Il treno corre lento sui binari della direttissima Roma-Napoli. Dopo Latina si svuota lasciandomi praticamente solo con le cuffie e il mio cellulare in versione radio a tutto volume. È una di quelle giornate in cui avrei persino voglia di isolarmi ed in cui solo il calcio e gli ultras, assieme a poche altre cose, possono regalarmi un paio d’ore di spensieratezza.
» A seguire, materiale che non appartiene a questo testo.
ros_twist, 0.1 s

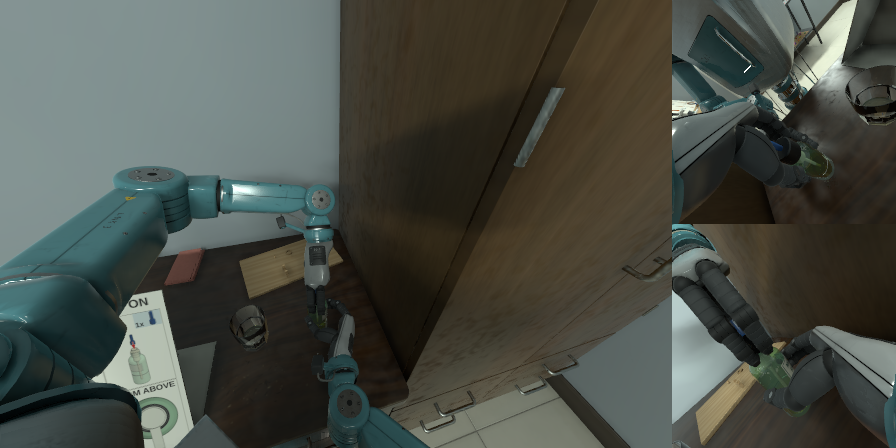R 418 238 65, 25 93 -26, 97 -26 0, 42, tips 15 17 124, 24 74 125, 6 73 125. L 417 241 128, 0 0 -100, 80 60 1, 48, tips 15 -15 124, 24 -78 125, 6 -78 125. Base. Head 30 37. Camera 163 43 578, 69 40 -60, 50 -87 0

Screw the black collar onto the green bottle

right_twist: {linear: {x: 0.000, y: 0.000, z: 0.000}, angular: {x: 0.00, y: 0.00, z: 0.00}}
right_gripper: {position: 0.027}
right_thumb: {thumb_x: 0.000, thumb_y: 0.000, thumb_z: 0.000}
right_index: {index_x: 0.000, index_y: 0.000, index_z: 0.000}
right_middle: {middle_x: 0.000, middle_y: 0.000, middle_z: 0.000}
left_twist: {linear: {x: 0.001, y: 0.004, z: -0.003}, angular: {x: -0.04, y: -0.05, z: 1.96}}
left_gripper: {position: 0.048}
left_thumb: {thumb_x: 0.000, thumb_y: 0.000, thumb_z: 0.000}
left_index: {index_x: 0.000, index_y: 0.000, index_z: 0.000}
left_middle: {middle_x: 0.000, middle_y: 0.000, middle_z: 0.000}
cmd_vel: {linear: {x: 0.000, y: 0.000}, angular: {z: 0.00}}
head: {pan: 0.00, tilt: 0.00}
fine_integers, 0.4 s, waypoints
Giocandosi in notturna opto per una combinazione da vero “zingarone”: andata in treno e ritorno con Blablacar. Appuntamento alle 23,40 a Piazza Garibaldi, ma quello è un altro capitolo su cui mi soffermerò nel finale. Arrivo a Napoli Centrale alle 19:18, un orario perfetto giocandosi la gara alle 21. Per raggiungere il San Paolo è “sufficiente” prendere l’affollatissima metropolitana e scendere nella storica stazione di Campi Flegrei. Quando si parla di tifo e calcio in generale non si può non collegare questo scalo ferroviario alla storia della società partenopea, almeno da quando gioca a Fuorigrotta. Un tempo, quando pallone era sinonimo di libertà e spensieratezza, da queste parti venivano fatte scendere le tifoserie ospiti. Certo, negare che vi si siano svolte vere e proprie guerriglie sarebbe mentire (vedi Napoli-Roma del 2001), ma è vero anche che oggigiorno, con le accortezze che quando vogliono le questure sanno usare, tutto ciò sarebbe impensabile. Ma ci sono i divieti e le tessere. Quindi parliamo sostanzialmente di aria fritta.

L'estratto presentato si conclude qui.